Unfortunately, ABAC support across AWS is incomplete (though improving) and has many implementation inconsistencies across services. Quirks of AWS’ ABAC implementation include:

  • Some services do support tagging but don’t support ABAC; others support ABAC on only some types of resources or in some contexts. There may yet be some services that don’t support tagging at all. The following table, describing ABAC support for a number of frequently-encountered AWS services, is summarized from Amazon’s documentation:
    Service ABAC support?
    EC2 Yes
    S3 Partial support for objects using non-standard condition keys; no support for Buckets
    Lambda For Functions but not for other resource types
    DynamoDB No
    RDS Yes
    IAM Users and Roles only, with exceptions
    Certificate Manager Yes
    Secrets Manager Yes
    KMS Yes
    CloudTrail Yes
    CloudWatch Mostly
    CloudFormation Yes
    API Gateway Yes (though not for API authorization)
    CloudFront Yes
    Route 53 No
    SNS Yes
    SQS Yes (added in fall 2022)

    Details on some of those limitations:

    • IAM: it is not possible to limit who can pass a Role using tags on that Role. While it is tempting to try to limit overly-permissive iam:PassRole permissions by allowing principals to pass only Roles with specific tags, that won’t work.
    • S3: it is not possible to limit who can delete or overwrite an S3 object based on tags on that object, nor is it possible to control access to API actions that operate on Buckets using tags. S3 also doesn’t support the normal condition keys for tags, instead using its own.
    • CloudWatch Logs doesn’t support limitations on the tags that can be assigned to Log Groups and doesn’t support aws:ResourceTag/ for logs:DescribeLogGroups.

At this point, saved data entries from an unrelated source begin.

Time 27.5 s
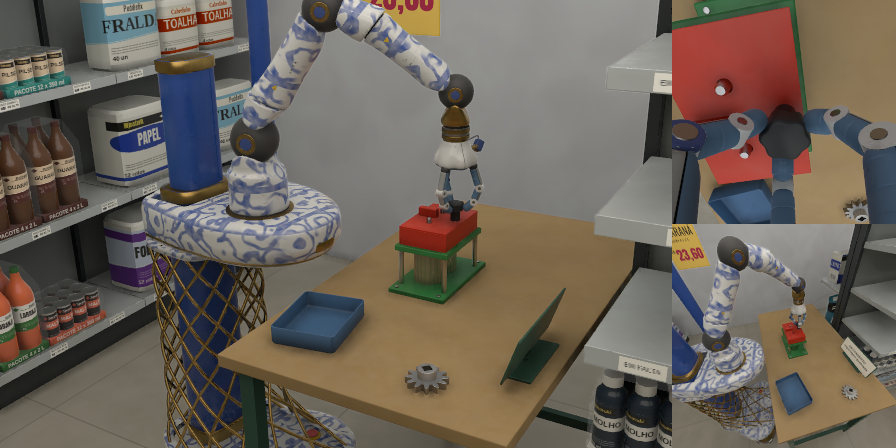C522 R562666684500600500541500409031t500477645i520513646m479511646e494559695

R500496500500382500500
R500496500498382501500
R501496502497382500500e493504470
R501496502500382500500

  • As previously noted, the tagging APIs and available condition keys for tagging are not consistent, either in name or function, across all AWS services. As a result, make sure to thoroughly review or test ABAC policies, especially if they contain Deny rules based on tagging. It won’t do to attempt to restrict access to S3 objects using aws:ResourceTag/ because that condition key won’t exist: you need to use s3:ExistingObjectTag/. It also won’t do to treat s3:PutObjectTagging like you do iam:TagUser in your permission policies because they work differently.
  • Also as noted above, AWS’ pattern of requiring a tagging permission to assign tags while creating a resource makes it altogether too easy to accidentally give principals excessive tagging permissions. Carefully review all permission policies that permit tagging during resource creation.

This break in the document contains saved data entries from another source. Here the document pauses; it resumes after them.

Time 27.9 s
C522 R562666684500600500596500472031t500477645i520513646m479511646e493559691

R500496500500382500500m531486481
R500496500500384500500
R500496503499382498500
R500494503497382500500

  • In most cases, tag names are case-sensitive: “Project” is a different tag than “project“. However, this is not entirely consistent across services. Tags on IAM Users and Roles (though not on other IAM resources) are case-insensitive.
  • Some services (such as Secrets Manager) won’t let a principal change a tag if that change would prevent that principal from accessing the resource after the change. Other services (such as SNS) do not have this restriction.

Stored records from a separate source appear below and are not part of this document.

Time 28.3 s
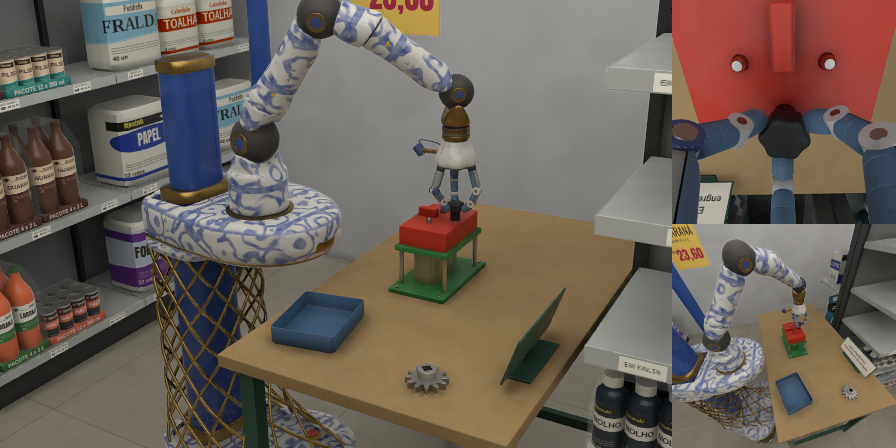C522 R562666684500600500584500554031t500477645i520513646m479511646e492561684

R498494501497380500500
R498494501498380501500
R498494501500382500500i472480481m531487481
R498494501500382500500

  • There are some random bugs and missing functionality in various services.  SQS doesn’t support aws:ResourceTag in resource-based permission policies. EC2 doesn’t support aws:ResourceTag checks during resource creation; you must use the EC2-specific condition key ec2:CreateAction to protect your tag-on-create permissions for EC2. CloudTrail seems to support aws:ResourceTag only after Trail creation and doesn’t seem to support aws:RequestTag or aws:TagKeys at all. There are probably a few other similar bugs out there.

Hopefully AWS’ ABAC support will continue to improve over time.